Update README.md

This commit is contained in:
kneesox 2026-02-02 15:14:35 +00:00
parent dd8b41a920
commit 7b50fc5353

View file

@ -1,2 +1,64 @@
# 02-02-26-postmortem # 02-02-26-postmortem
# Postmortem: Server Downtime on February 2
**Date of Incident:** February 2 2026
**Duration:** ~2 hours
**Impact:** Service hosted on the affected machine was unavailable during the incident window.
---
## Summary
On February 2, the primary server experienced approximately two hours of downtime following a hardware and configuration change. The incident was caused by the installation of a new HBA (Host Bus Adapter) card and the subsequent activation of PCI passthrough for that device. This change triggered a delayed kernel panic that only manifested after the VM had fully loaded and established an active internet connection, resulting in repeated crashes and service unavailability.
---
## Timeline
- **T0:** Installation of new HBA card completed successfully.
- **T0 + X:** PCI passthrough enabled for the HBA device and assigned to the VM.
- **T0 + Y:** VM booted successfully with no immediate errors.
- **T0 + Y + Z:** Once the VM completed boot and established an internet connection, a delayed kernel panic occurred, causing the VM to crash.
- **Following ~2 hours:** Multiple attempts to diagnose and stabilize the VM; issue was initially difficult to reproduce consistently due to the delayed and conditional nature of the panic.
- **Resolution:** PCI passthrough for the HBA card was disabled and the configuration was rolled back, restoring system stability and service availability.
---
## Root Cause
The root cause of the outage was an incompatibility or instability introduced by enabling PCI passthrough on the newly installed HBA card. This configuration resulted in a delayed kernel panic that:
- Did not occur immediately at boot
- Only triggered once the VM was fully loaded
- Only manifested when the VM was connected to the internet
This behavior significantly complicated diagnosis, as the system appeared stable during initial boot and testing phases.
---
## Contributing Factors
- The kernel panic was delayed rather than immediate, obscuring the direct link to the configuration change.

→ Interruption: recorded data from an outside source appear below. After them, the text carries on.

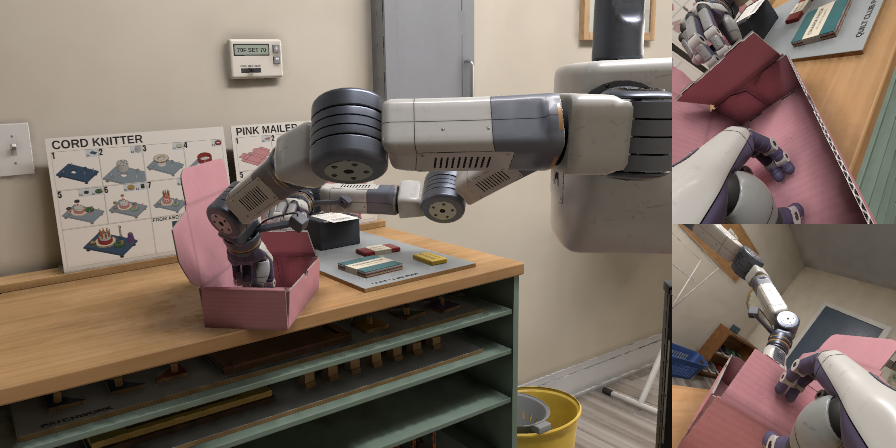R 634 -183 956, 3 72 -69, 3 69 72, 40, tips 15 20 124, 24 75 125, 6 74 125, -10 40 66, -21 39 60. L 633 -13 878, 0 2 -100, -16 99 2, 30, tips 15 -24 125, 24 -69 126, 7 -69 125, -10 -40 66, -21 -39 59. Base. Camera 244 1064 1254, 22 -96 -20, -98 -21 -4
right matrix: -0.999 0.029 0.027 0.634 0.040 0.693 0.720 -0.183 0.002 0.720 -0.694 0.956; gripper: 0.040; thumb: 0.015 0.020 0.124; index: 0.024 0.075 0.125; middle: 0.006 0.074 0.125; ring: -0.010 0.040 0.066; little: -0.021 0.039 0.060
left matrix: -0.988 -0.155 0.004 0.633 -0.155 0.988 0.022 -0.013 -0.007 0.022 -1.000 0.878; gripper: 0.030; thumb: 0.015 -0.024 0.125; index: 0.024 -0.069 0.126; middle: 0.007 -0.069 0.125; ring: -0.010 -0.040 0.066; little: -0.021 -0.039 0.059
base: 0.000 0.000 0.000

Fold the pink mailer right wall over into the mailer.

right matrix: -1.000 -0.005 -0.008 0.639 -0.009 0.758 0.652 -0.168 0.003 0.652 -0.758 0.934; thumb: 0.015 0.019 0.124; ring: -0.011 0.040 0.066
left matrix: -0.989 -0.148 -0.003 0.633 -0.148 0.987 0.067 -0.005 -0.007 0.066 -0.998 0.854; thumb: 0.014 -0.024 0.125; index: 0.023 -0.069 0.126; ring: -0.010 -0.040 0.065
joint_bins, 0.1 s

- The issue only occurred under specific runtime conditions (VM fully loaded and network-connected).
- Limited prior testing of PCI passthrough behavior with this specific HBA model and kernel/host configuration.
---
## Resolution and Recovery
The issue was resolved by disabling PCI passthrough for the HBA card and reverting the VM to a stable configuration. Once the passthrough configuration was removed, the kernel panic no longer occurred and normal operation resumed.
---
## Preventative Actions / Lessons Learned
- Perform staged testing of hardware passthrough changes, including sustained runtime and network-connected scenarios, before applying them to production systems.

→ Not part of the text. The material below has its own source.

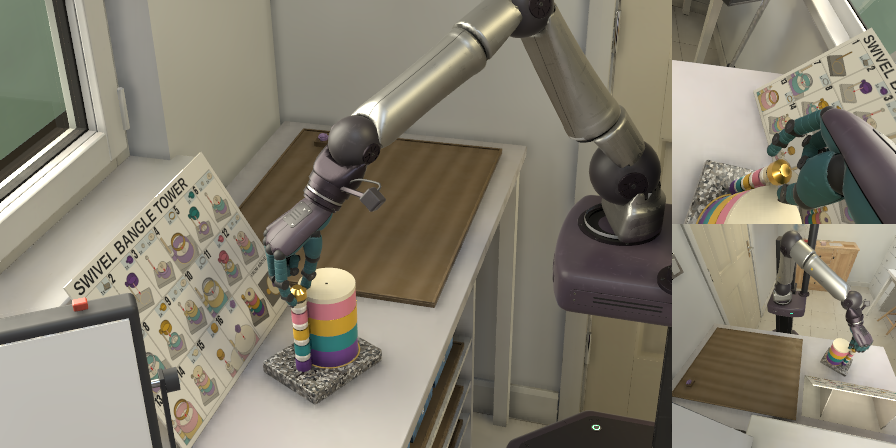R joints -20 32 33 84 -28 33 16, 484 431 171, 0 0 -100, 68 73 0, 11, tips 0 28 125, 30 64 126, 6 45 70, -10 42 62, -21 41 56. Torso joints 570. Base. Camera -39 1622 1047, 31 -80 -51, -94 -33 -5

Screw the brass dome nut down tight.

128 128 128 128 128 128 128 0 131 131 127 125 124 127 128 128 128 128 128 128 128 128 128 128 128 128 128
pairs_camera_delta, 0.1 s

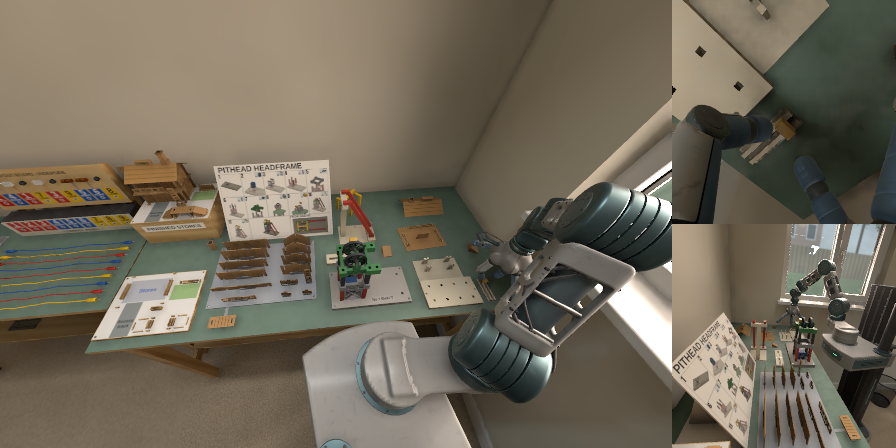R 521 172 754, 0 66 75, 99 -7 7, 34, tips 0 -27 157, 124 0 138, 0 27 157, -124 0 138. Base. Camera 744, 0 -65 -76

- Schedule hardware and low-level virtualization changes during defined maintenance windows.
- Capture and review kernel logs immediately following configuration changes to detect delayed or non-obvious failures.
- Document compatibility and known issues for passthrough devices used in the environment.
---
**Status:** Resolved
**Follow-up Required:** Yes further testing of HBA passthrough in a non-production environment before deployment.